De tal modo, é fundamental que a Psicologia possa vir a atuar enquanto práxis a partir de uma abordagem ética-política-sensível e inclusiva no manejo de desastres, levando em consideração as desigualdades sociais, étnico-raciais, de gênero e de classe. Isso envolve a implementação de políticas públicas que garantam o direito à moradia segura e digna para todas as comunidades, o combate ao racismo ambiental e a promoção da conscientização sobre as disparidades existentes, a fim de garantir uma resposta justa e equitativa em situações de desastre.
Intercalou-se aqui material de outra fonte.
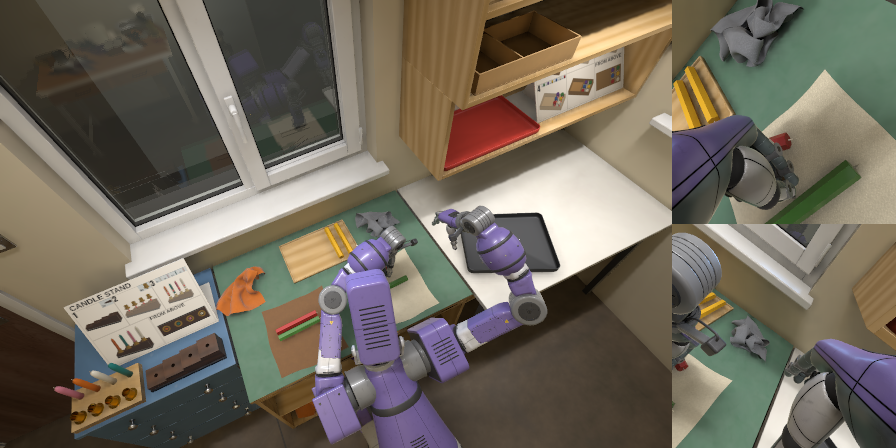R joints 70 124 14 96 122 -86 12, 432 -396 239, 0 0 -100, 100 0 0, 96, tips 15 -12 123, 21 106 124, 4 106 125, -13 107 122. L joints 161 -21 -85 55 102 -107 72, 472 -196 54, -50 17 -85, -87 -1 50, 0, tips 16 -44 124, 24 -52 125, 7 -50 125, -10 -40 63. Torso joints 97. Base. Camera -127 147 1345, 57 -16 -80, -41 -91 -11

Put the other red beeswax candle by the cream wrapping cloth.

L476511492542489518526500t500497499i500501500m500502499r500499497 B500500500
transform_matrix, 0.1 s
Portanto, o objetivo primário do atendimento psicológico nessas circunstâncias é o de contribuir para a satisfação das necessidades básicas das pessoas afetadas e a redução dos danos psíquicos e do estresse causado pelos desastres. Profissionais de Psicologia podem buscar ajudar as pessoas afetadas a tomarem decisões práticas para resolverem problemas urgentes, além de fornecerem apoio emocional e auxiliarem na busca por segurança e contato com familiares e amigas/os.
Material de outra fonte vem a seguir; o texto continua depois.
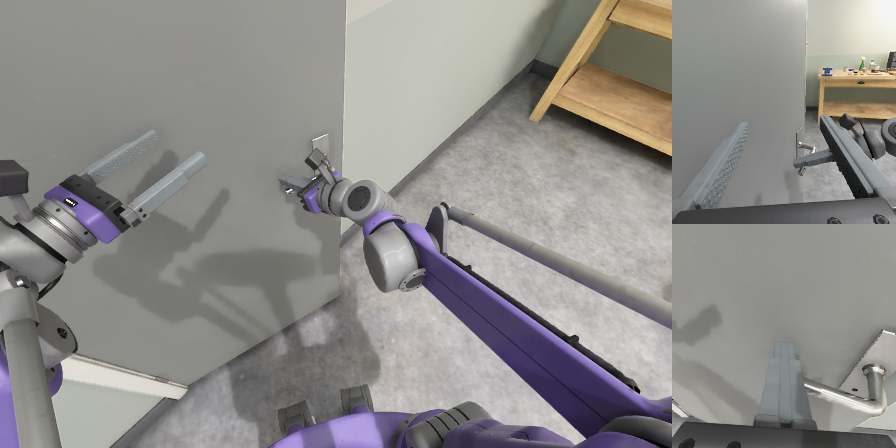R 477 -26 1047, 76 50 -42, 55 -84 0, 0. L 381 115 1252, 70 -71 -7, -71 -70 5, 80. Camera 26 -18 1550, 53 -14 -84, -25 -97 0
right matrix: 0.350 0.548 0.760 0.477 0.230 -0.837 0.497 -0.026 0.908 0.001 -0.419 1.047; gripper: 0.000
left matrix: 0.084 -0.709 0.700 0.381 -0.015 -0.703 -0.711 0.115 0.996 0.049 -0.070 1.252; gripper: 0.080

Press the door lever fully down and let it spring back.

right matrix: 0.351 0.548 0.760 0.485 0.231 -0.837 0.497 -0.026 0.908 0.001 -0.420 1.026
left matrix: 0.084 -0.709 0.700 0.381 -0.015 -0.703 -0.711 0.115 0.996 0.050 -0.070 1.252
É importante ressaltar que, durante o atendimento, as/os profissionais de Psicologia devem sempre respeitar a ética do sigilo, garantindo a confidencialidade das informações compartilhadas pelas pessoas afetadas; o respeito às vivências e modos de existir frente à religiosidade, à finitude, aos ritos de passagem, bem como ao status econômico e social. Essas são características essenciais para o atendimento comprometido, ético e humanizado. Assim, ações outras, como preservar uma área de segurança, auxiliar no contato com entes queridas/os e verificar o estado delas/deles, são alguns dos exemplos de como as/os profissionais de Psicologia podem contribuir de forma prática e humanizada em situações de desastre.

 

Referências:

BARATA, R. B. Como e por que as desigualdades sociais fazem mal à saúde. Rio de Janeiro: Editora Fiocruz, 2009.
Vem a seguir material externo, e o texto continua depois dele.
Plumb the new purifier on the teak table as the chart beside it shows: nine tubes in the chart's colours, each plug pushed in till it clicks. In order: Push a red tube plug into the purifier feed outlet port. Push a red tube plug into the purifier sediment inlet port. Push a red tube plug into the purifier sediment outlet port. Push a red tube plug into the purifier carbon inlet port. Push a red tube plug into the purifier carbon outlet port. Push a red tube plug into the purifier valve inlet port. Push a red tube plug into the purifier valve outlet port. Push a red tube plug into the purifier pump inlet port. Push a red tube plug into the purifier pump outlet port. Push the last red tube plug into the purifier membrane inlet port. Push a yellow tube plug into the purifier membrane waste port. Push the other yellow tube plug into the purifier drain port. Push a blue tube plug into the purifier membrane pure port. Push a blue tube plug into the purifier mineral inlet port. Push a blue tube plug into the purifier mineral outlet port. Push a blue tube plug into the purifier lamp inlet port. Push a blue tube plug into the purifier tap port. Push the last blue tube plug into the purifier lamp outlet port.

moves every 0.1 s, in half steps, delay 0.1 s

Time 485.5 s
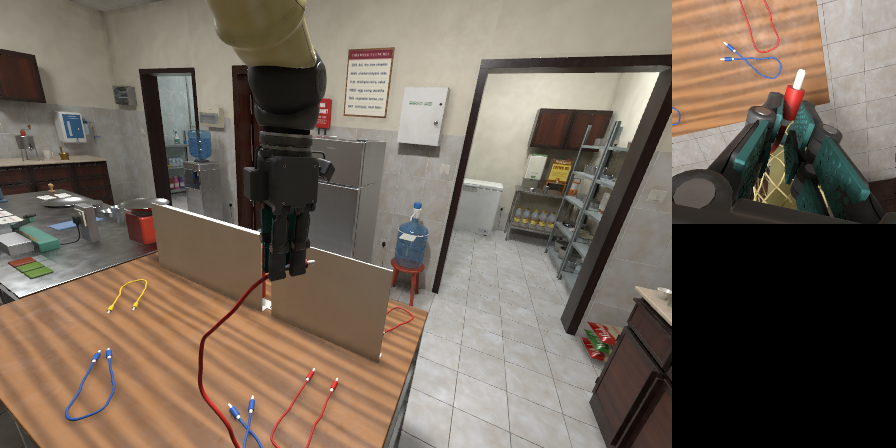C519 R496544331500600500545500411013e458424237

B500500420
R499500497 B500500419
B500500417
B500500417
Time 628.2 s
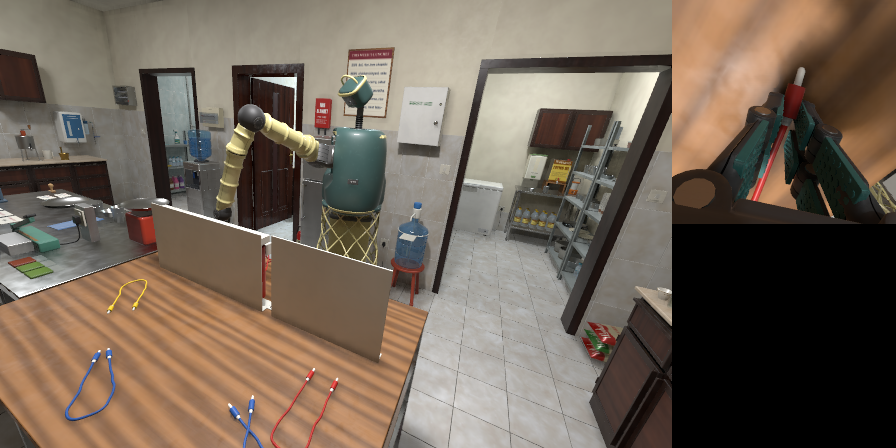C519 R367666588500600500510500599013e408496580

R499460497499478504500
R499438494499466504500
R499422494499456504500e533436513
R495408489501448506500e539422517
LOPES, F. Experiências desiguais ao nascer, viver, adoecer e morrer: tópicos em saúde da população negra. In: BATISTA, L. E.; KALCKMANN, S. (Org.) Seminário Saúde da População Negra no Estado de São Paulo 2004. São Paulo: Instituto de Saúde, 2005.

GÓMEZ, C. Saúde mental na gestão dos desastres: intervenção no cotidiano e nos eventos. In: I Seminário Nacional de Psicologia das Emergências e dos Desastres: Contribuições para a Construção de Comunidades mais Seguras, 2006, Brasília. Anais... Brasília: Finatec/ UNB, 2006.

HEREDIA, A. M. Psicologia e emergências sociais: intervenções nos cotidianos e eventos. In: I Seminário Nacional de Psicologia das Emergências e dos Desastres: Contribuições para a Construção de Comunidades mais Seguras, 2006, Brasília. Anais... Brasília: Finatec/UNB, 2006.